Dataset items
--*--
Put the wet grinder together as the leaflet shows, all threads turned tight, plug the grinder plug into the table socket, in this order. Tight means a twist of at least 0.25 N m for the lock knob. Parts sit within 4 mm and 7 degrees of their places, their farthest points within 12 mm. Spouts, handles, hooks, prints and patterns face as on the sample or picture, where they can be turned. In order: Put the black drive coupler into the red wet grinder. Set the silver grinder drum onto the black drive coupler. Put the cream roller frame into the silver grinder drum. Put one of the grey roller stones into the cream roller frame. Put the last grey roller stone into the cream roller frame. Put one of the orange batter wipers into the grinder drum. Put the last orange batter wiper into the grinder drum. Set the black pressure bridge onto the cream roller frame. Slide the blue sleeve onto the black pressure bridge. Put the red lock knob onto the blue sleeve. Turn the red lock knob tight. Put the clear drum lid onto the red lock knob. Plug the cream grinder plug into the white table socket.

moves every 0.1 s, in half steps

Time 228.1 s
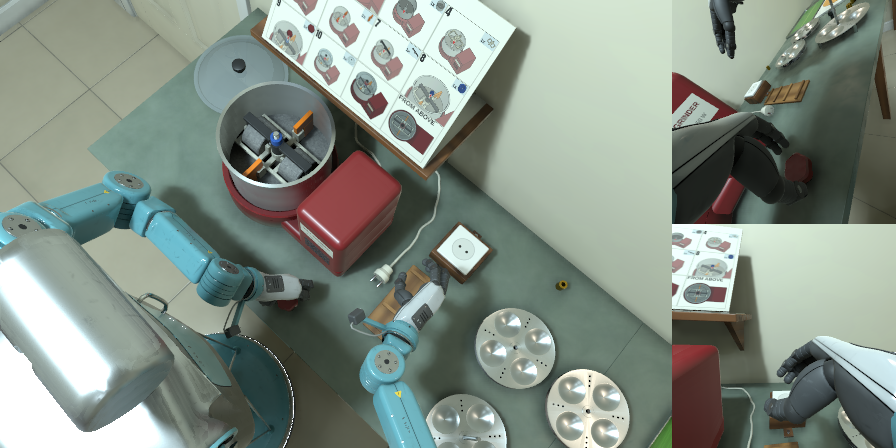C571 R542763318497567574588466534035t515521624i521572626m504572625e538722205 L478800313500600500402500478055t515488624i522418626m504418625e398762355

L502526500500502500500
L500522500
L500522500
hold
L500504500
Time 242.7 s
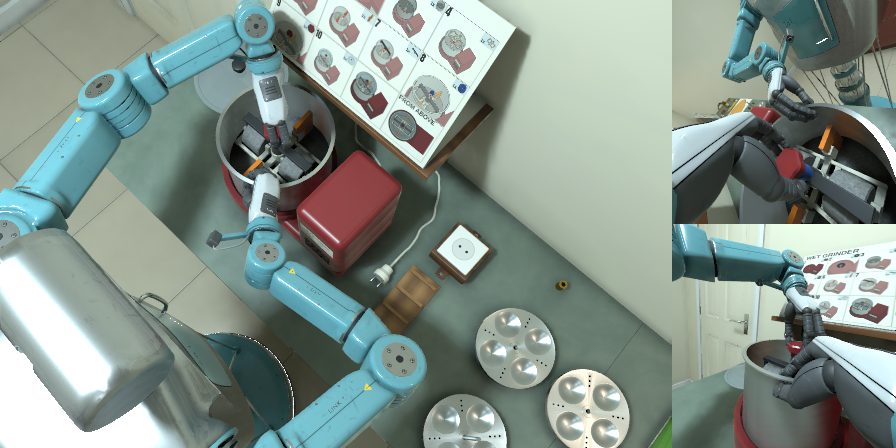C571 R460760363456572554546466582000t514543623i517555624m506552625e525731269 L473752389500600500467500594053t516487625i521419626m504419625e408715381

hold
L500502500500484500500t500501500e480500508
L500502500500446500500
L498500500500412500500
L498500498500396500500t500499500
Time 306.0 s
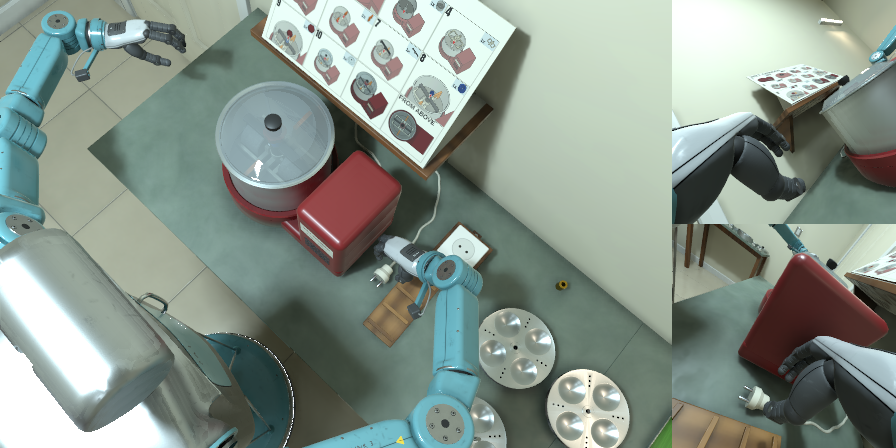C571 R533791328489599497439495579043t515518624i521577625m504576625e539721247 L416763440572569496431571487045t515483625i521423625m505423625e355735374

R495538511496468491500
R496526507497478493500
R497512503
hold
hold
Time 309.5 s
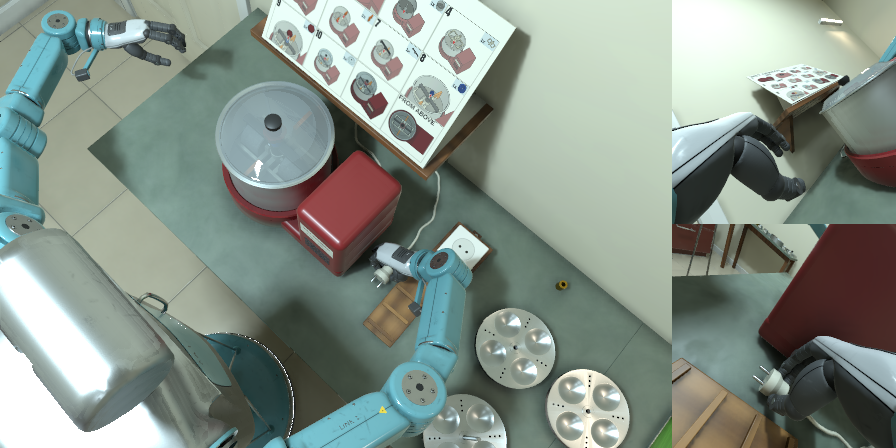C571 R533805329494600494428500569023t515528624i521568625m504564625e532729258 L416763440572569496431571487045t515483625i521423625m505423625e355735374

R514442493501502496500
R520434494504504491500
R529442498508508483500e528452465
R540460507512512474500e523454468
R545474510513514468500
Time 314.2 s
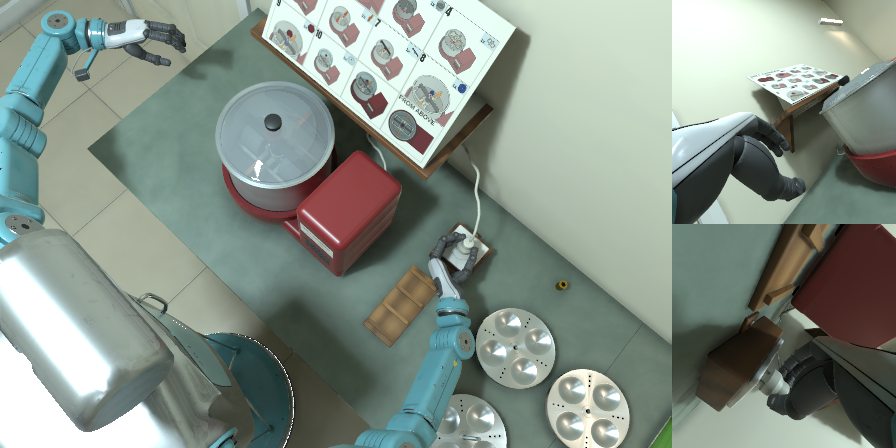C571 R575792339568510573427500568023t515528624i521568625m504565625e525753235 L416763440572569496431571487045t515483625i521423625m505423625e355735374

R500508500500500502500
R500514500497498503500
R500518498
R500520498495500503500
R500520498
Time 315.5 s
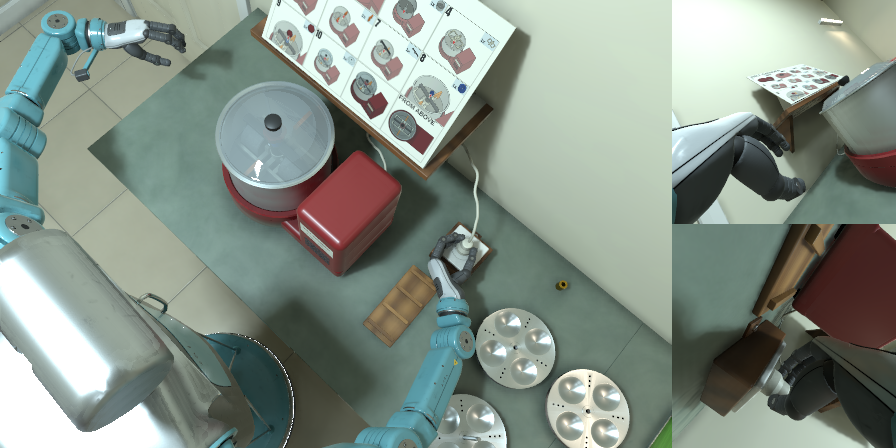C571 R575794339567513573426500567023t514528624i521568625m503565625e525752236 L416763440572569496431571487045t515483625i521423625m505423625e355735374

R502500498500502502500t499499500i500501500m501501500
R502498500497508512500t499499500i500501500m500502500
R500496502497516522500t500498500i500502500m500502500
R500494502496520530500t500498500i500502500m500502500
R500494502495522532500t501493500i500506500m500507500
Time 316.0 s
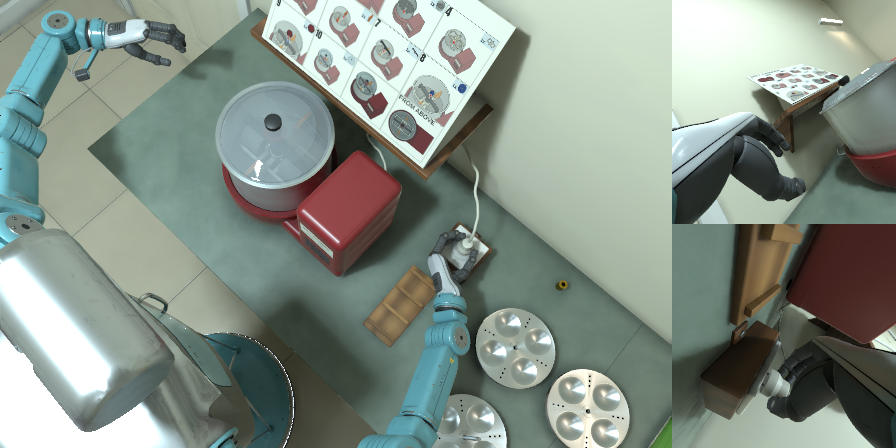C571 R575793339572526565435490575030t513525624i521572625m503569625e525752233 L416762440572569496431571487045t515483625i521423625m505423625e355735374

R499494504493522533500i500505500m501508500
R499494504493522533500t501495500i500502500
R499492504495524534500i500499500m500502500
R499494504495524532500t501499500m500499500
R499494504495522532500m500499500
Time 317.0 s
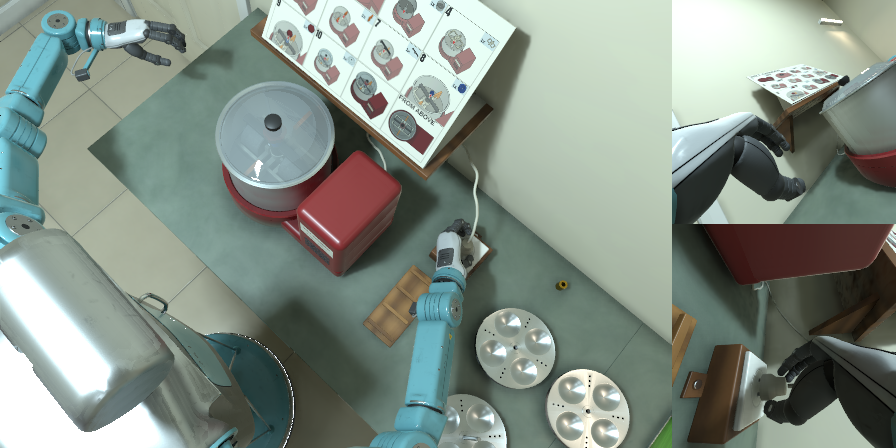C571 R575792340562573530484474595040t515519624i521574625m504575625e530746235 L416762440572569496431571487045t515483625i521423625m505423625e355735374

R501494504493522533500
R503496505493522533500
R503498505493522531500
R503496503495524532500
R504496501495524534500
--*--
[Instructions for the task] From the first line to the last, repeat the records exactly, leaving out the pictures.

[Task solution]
Put the wet grinder together as the leaflet shows, all threads turned tight, plug the grinder plug into the table socket, in this order. Tight means a twist of at least 0.25 N m for the lock knob. Parts sit within 4 mm and 7 degrees of their places, their farthest points within 12 mm. Spouts, handles, hooks, prints and patterns face as on the sample or picture, where they can be turned. In order: Put the black drive coupler into the red wet grinder. Set the silver grinder drum onto the black drive coupler. Put the cream roller frame into the silver grinder drum. Put one of the grey roller stones into the cream roller frame. Put the last grey roller stone into the cream roller frame. Put one of the orange batter wipers into the grinder drum. Put the last orange batter wiper into the grinder drum. Set the black pressure bridge onto the cream roller frame. Slide the blue sleeve onto the black pressure bridge. Put the red lock knob onto the blue sleeve. Turn the red lock knob tight. Put the clear drum lid onto the red lock knob. Plug the cream grinder plug into the white table socket.

moves every 0.1 s, in half steps

Time 228.1 s
C571 R542763318497567574588466534035t515521624i521572626m504572625e538722205 L478800313500600500402500478055t515488624i522418626m504418625e398762355

L502526500500502500500
L500522500
L500522500
hold
L500504500
Time 242.7 s
C571 R460760363456572554546466582000t514543623i517555624m506552625e525731269 L473752389500600500467500594053t516487625i521419626m504419625e408715381

hold
L500502500500484500500t500501500e480500508
L500502500500446500500
L498500500500412500500
L498500498500396500500t500499500
Time 306.0 s
C571 R533791328489599497439495579043t515518624i521577625m504576625e539721247 L416763440572569496431571487045t515483625i521423625m505423625e355735374

R495538511496468491500
R496526507497478493500
R497512503
hold
hold
Time 309.5 s
C571 R533805329494600494428500569023t515528624i521568625m504564625e532729258 L416763440572569496431571487045t515483625i521423625m505423625e355735374

R514442493501502496500
R520434494504504491500
R529442498508508483500e528452465
R540460507512512474500e523454468
R545474510513514468500
Time 314.2 s
C571 R575792339568510573427500568023t515528624i521568625m504565625e525753235 L416763440572569496431571487045t515483625i521423625m505423625e355735374

R500508500500500502500
R500514500497498503500
R500518498
R500520498495500503500
R500520498
Time 315.5 s
C571 R575794339567513573426500567023t514528624i521568625m503565625e525752236 L416763440572569496431571487045t515483625i521423625m505423625e355735374

R502500498500502502500t499499500i500501500m501501500
R502498500497508512500t499499500i500501500m500502500
R500496502497516522500t500498500i500502500m500502500
R500494502496520530500t500498500i500502500m500502500
R500494502495522532500t501493500i500506500m500507500
Time 316.0 s
C571 R575793339572526565435490575030t513525624i521572625m503569625e525752233 L416762440572569496431571487045t515483625i521423625m505423625e355735374

R499494504493522533500i500505500m501508500
R499494504493522533500t501495500i500502500
R499492504495524534500i500499500m500502500
R499494504495524532500t501499500m500499500
R499494504495522532500m500499500
Time 317.0 s
C571 R575792340562573530484474595040t515519624i521574625m504575625e530746235 L416762440572569496431571487045t515483625i521423625m505423625e355735374

R501494504493522533500
R503496505493522533500
R503498505493522531500
R503496503495524532500
R504496501495524534500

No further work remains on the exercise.